The great geneticist Theodosius Dobzhansky made an important step forward in our understanding of what a species is. In his most famous work Genetics of the origin of species, written in 1937, for the first time evolutionary biology gained a unifying definition of a species. This view was called the “biological definition of species” and it is based on the mechanisms of reproduction: a species is a group of individuals each fertile and reproductively isolated from other. In the words of Dobzhansky:
“Species are the smallest discrete groups of organisms whose free interbreeding with other groups is prevented by some physiological isolating mechanisms.”[5]

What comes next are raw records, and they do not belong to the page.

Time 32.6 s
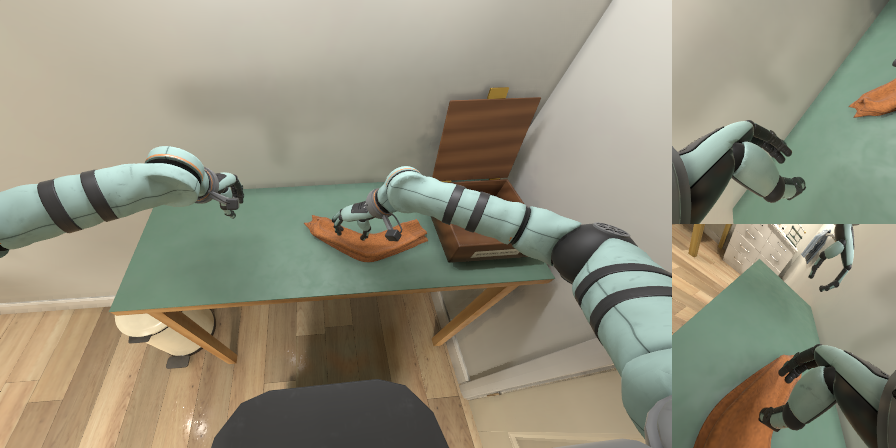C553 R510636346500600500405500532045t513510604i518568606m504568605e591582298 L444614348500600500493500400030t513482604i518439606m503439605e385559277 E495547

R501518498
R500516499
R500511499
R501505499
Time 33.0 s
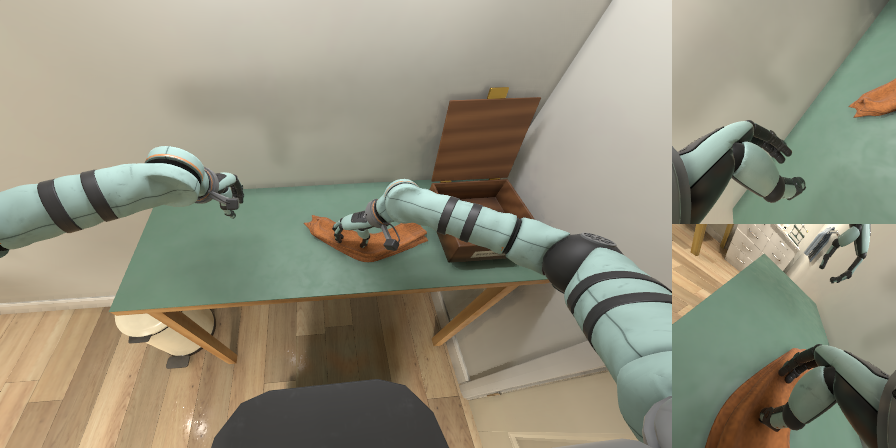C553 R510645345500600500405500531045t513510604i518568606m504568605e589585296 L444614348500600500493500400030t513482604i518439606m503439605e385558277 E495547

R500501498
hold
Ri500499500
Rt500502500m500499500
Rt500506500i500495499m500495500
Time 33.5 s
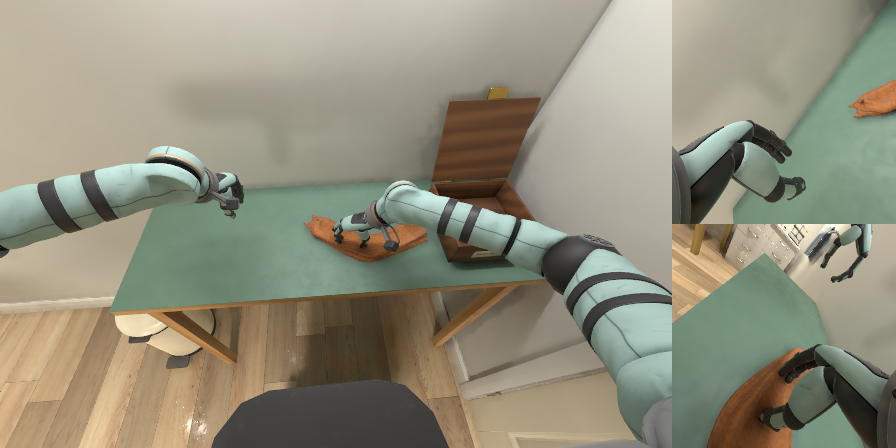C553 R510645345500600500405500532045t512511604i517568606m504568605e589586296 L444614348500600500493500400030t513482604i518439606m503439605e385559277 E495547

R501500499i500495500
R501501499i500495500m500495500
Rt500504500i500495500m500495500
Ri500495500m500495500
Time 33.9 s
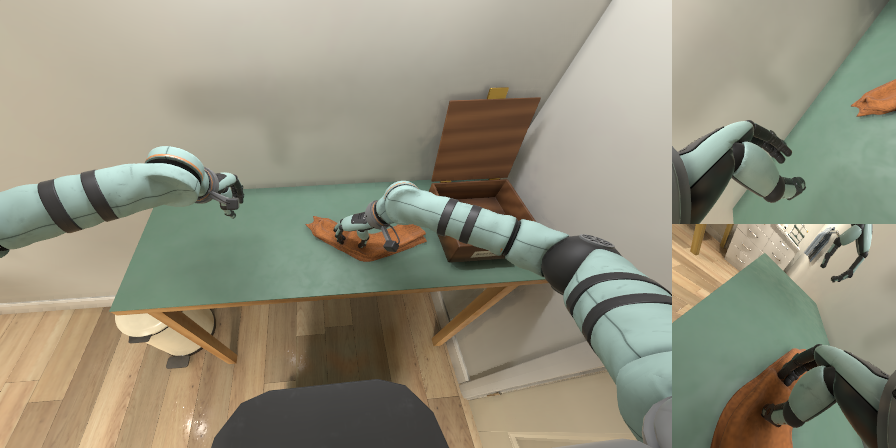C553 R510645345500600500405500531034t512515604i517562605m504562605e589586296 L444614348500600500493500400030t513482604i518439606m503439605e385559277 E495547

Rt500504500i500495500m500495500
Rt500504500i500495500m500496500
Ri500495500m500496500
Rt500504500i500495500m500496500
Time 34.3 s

Individuals of different species are separated by specific isolating mechanisms like incompatibility of genitalia, gametes, periods of fertility, sterility of the offspring etc. Yet in the words of Dobzhansky:
“(…) the production of hybrid offspring between two discrete groups may be prevented by a lack of sexual attraction between different individuals, by a physical non compatibility of the reproductive organs (genitalia or flower structure), by differences in the structure or physiology of the sex-cells, differences in the breeding seasons, and the ecologies of the parents. If produced at all, the hybrid may be too weak to attain sexual maturity, or be sterile because of the non-production of functional gametes” (Ibid.)
This theory greatly strengthened the core of the Modern Synthesis: i.e. that evolution is a slow and gradual process just as Darwin showed many years ago. Genes and genetics provide the mathematical basis of this theory and species are formed in the same way:
“It is only through the development of isolating mechanisms that different organisms may coexist in the same area, may produce new forms on which progressive evolution can be based, or differentiate and specialize to exploit the different ‘niches’ in the economy of nature” (Ibid.)
From these lines we can understand that the core of the Modern Synthesis was the extrapolation of the mechanism of micro-evolution to that of macro-evolution: in other words, the gradually changing of the gene frequencies over the generations, that is the basis of the formation of a new species, is also the basis of the formation of the superior taxa, like fishes, amphibia, reptiles, birds and mammals. There is only one mechanisms at work for the Modern Synthesis and the process evolves in a gradual manner. Everything we do not find in the fossils records is merely due to the difficulties in the process of fossilization.
George Gaylord Simpson’s Tempo and mode in evolution, published in 1944, was the main work that explained this gradual interpretation of evolution. In this work, Simpson summarized the extrapolation of micro-evolution in the macro-evolution and underlined that most evolution proceeds through steady and gradual phyletic transformation of the whole lineage. This interpretation is named “anagenesis” or “phyletic gradualism”.
The Modern Synthesis was a great step forward for Darwinian theory. Its biological definition of species is still valid today even if scientists are suggesting and analyzing new ways of formation of species. The first cracks in the Synthesis, however, would not directly come from the genetic and biological mechanisms of formation of species but from the paleontological data and from the mechanism of geographical distribution of species.
[1] Marx to Lassalle, 16 January 1861.
[2] K. Marx, The Capital, Chapter 7.
[3] K. Marx, The Poverty of Philosophy.
[4] A. Pannekoek, Marxism and Darwinism.
[5] T. Dobzhansky, What is a species?, 1937.